I have a screenshot of the solution for a $\log$ equation below, but I don't understand how the exponent of $2$ got turned into $\dfrac12$. I thought it's supposed to stay a $2$ when you transfer it to the front of the $\log$?
$$\begin{align} \sqrt{x}&=2^{\log_4(x)}&&\log_4(x)=\log_{2^2}(x)\\ &=2^{\log_{2^2}(x)}&&\log_{2^2}(x)=\frac12\log_{2}(x)\\ &=2^{\frac12\log_{2}(x)}\\ &=\sqrt{2^{\log_{2}(x)}}&&a^{\log_a(b)}=b\\ &=\sqrt{x} \end{align}$$
$\log_a(b)$ is by definition the unique number $p$ such that $a^p = b$.
So $\log{a^b}(c)$ is by definition the unique number $p$ such that $(a^b)^p = c$. We can write $(a^b)^p = a^{bp}$ by the rules of exponentiation. So $a^{bp} = c$ and so $bp = \log_a(c)$ as the latter is the unique exponent that will give $c$ (for base $a$). But recall that $p = \log_{a^b}(c)$ from the starting definition.
So (with dividing both sides by $b$):
$$b\log_{a^b}(c) = \log_a(c) \implies \log_{a^b}(c) = \frac{1}{b}\log_a(c)$$
Now you can see where the $\frac{1}{b}$ comes from..
OTOH, in the identity $\log_a(c^d) = d\log_a(c)$ we move the $d$ from the exponent in the argument to the front and it stays the same, while in your case above we move the $2$ in the exponent of the base $2^2$ to the front.

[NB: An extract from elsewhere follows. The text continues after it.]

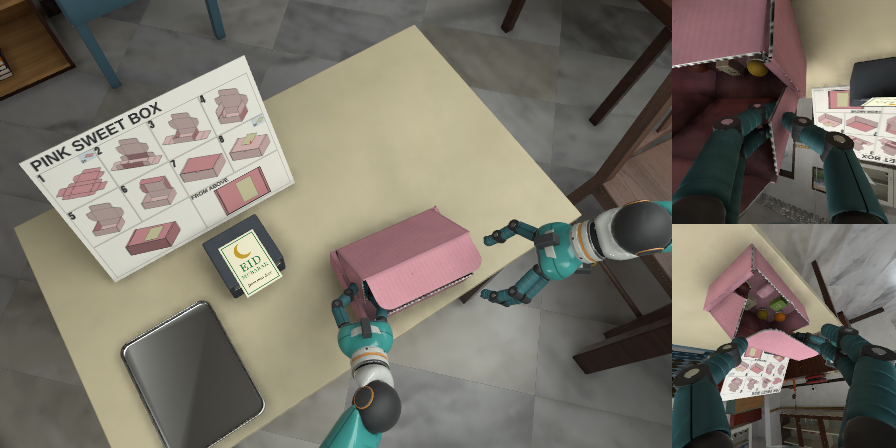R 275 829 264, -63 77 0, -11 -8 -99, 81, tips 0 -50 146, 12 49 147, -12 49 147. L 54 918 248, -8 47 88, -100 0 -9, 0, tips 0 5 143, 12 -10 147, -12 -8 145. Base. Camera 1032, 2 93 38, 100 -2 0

Quite a different thing.
Let’s say we have a logarithmic equation.
$$\log_b x = y \longleftrightarrow b^y = x$$
Suppose $b$ can be written as an exponent.
$$b = a^c$$
Rewriting the original equation this way, we get:
$$\log_{a^c} x = y \longleftrightarrow(a^c)^y = x$$
$$\implies a^{cy} = x \longleftrightarrow \log_a x = cy$$
$$\implies y = \frac{1}{c}\cdot\log_a x$$
Recall that at the beginning, we said $\log_b x = y$. Therefore, we reach a conclusion.
$$\boxed{\log_{a^c} x = \frac{1}{c}\cdot\log_a x}$$
You confused this with the following identity, which is a different thing altogether.
$$\log_b x^a = a\cdot\log_b x$$